The unusual lawsuit suggests that a “deep state” was actively conspiring to block former President Donald Trump from assuming and regaining office in 2016 and 2020.
A federal judge has dismissed five former F.B.I. officials, including former agency Director James Comey and Deputy Director Andrew McCabe, from a wide-ranging lawsuit that former President Donald Trump filed against his political opponents, alleging that they conspired to instigate a “witch hunt” against him.
According to CNN, Judge Donald Middlebrook granted the Department of Justice’s request to substitute itself as a defendant for the former the F.B.I. officials.
Middlebrook consented to the replacement after government attorneys persuaded the court that Trump’s allegations relate to actions Comey and his colleagues took within the scope of their government employment.
CNN notes that court’s consent could prove a fatal blow to Trump’s unusual lawsuit, which some legal experts have panned as a blatant political stunt that serves more to caress the former president’s fragile ego than fulfill any legitimate judicial purpose.
In addition to Comey and James, Middlebrook also dismissed as defendants former F.B.I. counter-intelligence official Peter Strzok, former F.B.I. attorneys Lisa Page, and former F.B.I. legal counsel Kevin Clinesmith.

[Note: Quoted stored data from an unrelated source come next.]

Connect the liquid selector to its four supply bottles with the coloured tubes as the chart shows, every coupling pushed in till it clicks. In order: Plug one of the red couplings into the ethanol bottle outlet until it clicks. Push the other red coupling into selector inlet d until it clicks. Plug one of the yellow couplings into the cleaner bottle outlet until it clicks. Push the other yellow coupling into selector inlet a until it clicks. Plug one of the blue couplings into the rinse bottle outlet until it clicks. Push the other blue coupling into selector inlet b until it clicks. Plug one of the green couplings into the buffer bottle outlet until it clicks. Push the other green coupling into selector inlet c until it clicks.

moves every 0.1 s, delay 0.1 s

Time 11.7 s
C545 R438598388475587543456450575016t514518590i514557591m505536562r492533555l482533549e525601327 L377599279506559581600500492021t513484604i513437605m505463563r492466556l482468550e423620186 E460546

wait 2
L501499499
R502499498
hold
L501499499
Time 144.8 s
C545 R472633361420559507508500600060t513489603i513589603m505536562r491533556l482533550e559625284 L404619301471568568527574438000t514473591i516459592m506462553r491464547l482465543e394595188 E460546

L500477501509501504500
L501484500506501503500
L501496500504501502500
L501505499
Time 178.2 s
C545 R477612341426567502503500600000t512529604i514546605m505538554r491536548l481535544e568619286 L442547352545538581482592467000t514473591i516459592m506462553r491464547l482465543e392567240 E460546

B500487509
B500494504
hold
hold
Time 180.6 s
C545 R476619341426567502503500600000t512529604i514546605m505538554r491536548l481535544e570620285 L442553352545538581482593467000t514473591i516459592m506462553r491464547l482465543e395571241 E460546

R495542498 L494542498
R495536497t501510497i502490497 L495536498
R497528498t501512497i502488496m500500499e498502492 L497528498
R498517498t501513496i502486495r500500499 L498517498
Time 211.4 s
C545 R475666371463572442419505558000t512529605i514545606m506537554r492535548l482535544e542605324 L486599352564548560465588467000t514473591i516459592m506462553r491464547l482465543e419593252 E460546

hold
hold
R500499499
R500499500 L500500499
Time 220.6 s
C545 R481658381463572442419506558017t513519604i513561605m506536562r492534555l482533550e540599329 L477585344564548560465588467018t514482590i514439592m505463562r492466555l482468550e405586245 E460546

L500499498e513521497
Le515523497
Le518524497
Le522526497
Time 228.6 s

Clinesmith, adds CNN, had earlier pleaded guilty to an allegation that he altered an official document used in the F.B.I.’s investigation into possible collusion between the Trump election campaign and the Russian government.
However, Middlebrook did not rule on the Justice Department’s motion to dismiss the lawsuit in its entirety, or similar requests made by an additional 20 individual defendants.
As LegalReader.com reported earlier this year, former President Donald Trump filed his sprawling lawsuit in March, naming high-profile Democrats and political opponents, including Hillary Clinton, members of her 2016 election campaign, and an author.
The lawsuit reiterates many of Trump’s baseless conspiracy theories, including the suggestion that a “deep state” conspired to frame him for collusion in 2016.
AboveTheLaw.com notes that Middlebrook also rejected Trump’s later motion to postpone a trial until November of 2023, citing the need to reappraise potential defendants.
In his response to Trump’s motion, Middlebrook appeared critical of Trump’s litigation.
“These representations are vague, and do not constitute good cause for an extension,” Middlebrook said. “Plaintiff fails to offer any specific details about the discovery he anticipates needing or why he will be unable to obtain that discovery before the trial date that I have set.”
Trump, adds The Hill, did not immediately respond to a request for comment on the latest development.
The Hill states that former Attorney General William Barr appointed a special counsel—John Durham—to investigate the origins of the F.B.I.’s probe into the Trump campaign’s alleged collusion.
While Durham indicted several individuals, he was able to collect or demonstrate any compelling evidence that there was a wide-ranging or significant conspiracy by the “deep state” to hinder the political ambitions of Trump, a historically unpopular president who lost the popular vote in both 2016 and 2020.